Transparent amorphous oxide semiconductors such as a In-Ga-Zn-O (a-IGZO) have advantages for large area electronic devices; e.g., uniform deposition at a large area, optical transparency, a smooth surface, and large electron mobility >10 cm2/Vs, which is more than an order of magnitude larger than that of hydrogen amorphous silicon (a-Si;H).1) Thin film transistors (TFTs) that employ amorphous oxide semiconductors such as ZnO, In-Ga-Zn-O, or Hf-In-Zn-O (HIZO) are currently subject of intensive study owing to their high potential for application in flat panel displays. The device fabrication process involves a series of thin film deposition and photolithographic patterning steps. In order to minimize contamination, the substrates usually undergo a cleaning procedure using deionized water, before and after the growth of thin films by sputtering methods. The devices structure were fabricated top-contact gate TFTs using the a-IGZO films on the plastic substrates. The channel width and length were 80 and 20 um, respectively. The source and drain electrode regions were defined by photolithography and wet etching process.
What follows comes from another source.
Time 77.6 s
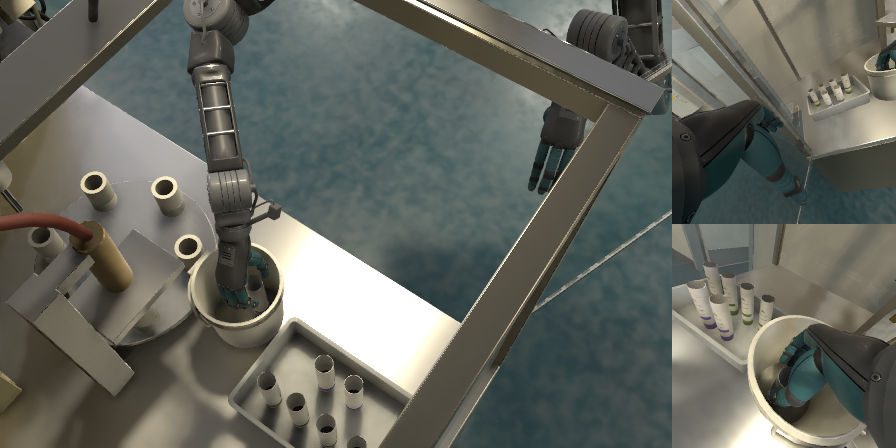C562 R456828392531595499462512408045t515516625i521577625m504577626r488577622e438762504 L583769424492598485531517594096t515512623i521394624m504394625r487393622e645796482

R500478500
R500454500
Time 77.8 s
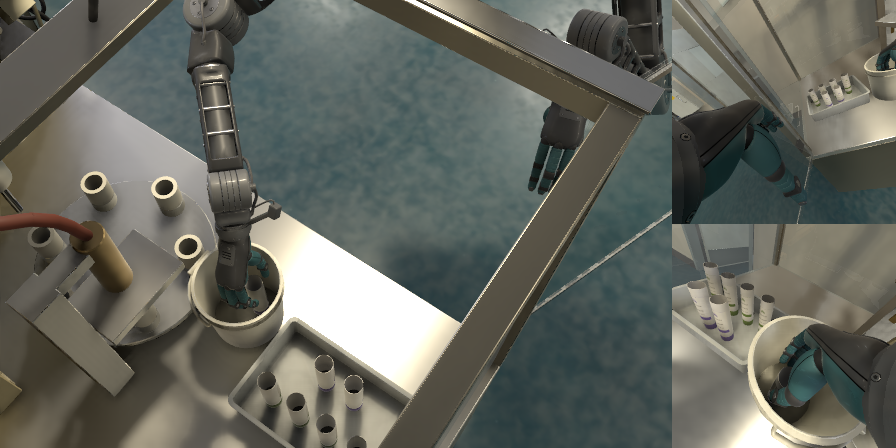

The electrodes consisting of Ti(15 nm)/Al(120 nm)/Ti(15nm) trilayers were deposited by direct current sputtering. The 30 nm thickness active IGZO layer deposited by rf magnetron sputtering at room temperature. The deposition condition is as follows: a rf power 200 W, a pressure of 5 mtorr, 10% of oxygen [O2/(O2+Ar)=0.1], and room temperature. A 9-nm-thick Al2O3 layer was formed as a first, third gate insulator by ALD deposition. A 290-nm-thick SS6908 organic dielectrics formed as second gate insulator by spin-coating. The schematic structure of the IGZO TFT is top gate contact geometry device structure for typical TFTs fabricated in this study. Drain current (IDS) versus drain-source voltage (VDS) output characteristics curve of a IGZO TFTs fabricated using the 3-layer gate insulator on a plastic substrate and log(IDS)-gate voltage (VG) characteristics for typical IGZO TFTs. The TFTs device has a channel width (W) of $80{\mu}m$ and a channel length (L) of $20{\mu}m$. The IDS-VDS curves showed well-defined transistor characteristics with saturation effects at VG>-10 V and VDS>-20 V for the inkjet printing IGZO device. The carrier charge mobility was determined to be 15.18 cm^2 V-1s-1 with FET threshold voltage of -3 V and on/off current ratio 10^9.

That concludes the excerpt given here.